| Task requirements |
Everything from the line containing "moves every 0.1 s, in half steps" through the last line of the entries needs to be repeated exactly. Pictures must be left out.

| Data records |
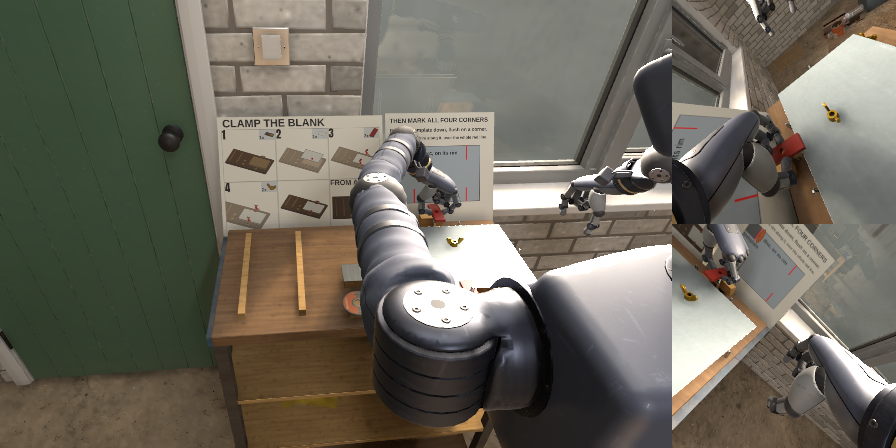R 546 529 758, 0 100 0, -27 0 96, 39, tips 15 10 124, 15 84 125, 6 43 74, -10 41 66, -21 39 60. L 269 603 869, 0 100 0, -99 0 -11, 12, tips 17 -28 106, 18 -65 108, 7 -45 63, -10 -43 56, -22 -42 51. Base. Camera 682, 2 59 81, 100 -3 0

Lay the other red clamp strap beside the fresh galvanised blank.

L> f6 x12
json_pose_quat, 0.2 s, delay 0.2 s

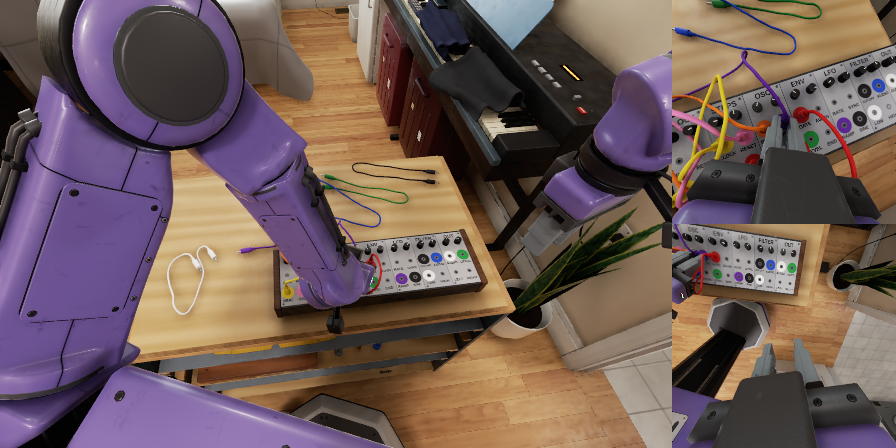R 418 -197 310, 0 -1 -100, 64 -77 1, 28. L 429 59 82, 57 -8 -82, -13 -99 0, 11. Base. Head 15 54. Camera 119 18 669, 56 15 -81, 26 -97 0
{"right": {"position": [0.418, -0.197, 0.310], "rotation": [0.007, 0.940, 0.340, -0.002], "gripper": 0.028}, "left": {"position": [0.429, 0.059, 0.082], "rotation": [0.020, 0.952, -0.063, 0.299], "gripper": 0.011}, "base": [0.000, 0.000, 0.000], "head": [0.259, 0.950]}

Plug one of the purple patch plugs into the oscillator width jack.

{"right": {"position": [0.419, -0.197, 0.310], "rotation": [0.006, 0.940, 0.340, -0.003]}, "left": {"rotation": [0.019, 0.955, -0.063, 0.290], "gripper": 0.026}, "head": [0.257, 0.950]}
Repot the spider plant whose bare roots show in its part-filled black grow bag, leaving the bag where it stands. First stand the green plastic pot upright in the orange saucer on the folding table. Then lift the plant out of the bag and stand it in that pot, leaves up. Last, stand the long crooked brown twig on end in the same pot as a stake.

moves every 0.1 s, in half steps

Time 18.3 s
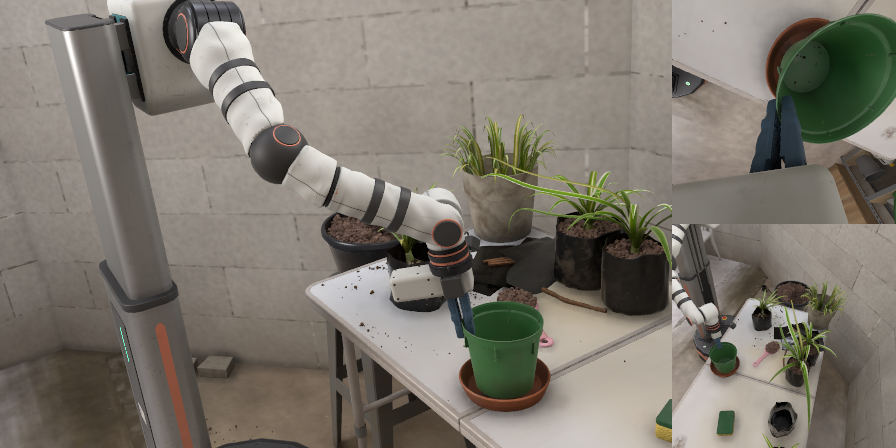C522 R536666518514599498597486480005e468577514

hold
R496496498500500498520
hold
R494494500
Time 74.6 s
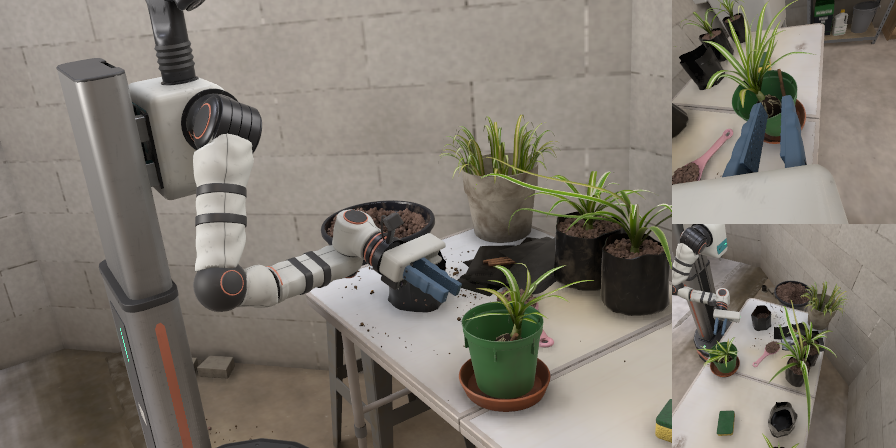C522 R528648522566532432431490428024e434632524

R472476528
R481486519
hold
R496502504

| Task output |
moves every 0.1 s, in half steps

Time 18.3 s
C522 R536666518514599498597486480005e468577514

hold
R496496498500500498520
hold
R494494500
Time 74.6 s
C522 R528648522566532432431490428024e434632524

R472476528
R481486519
hold
R496502504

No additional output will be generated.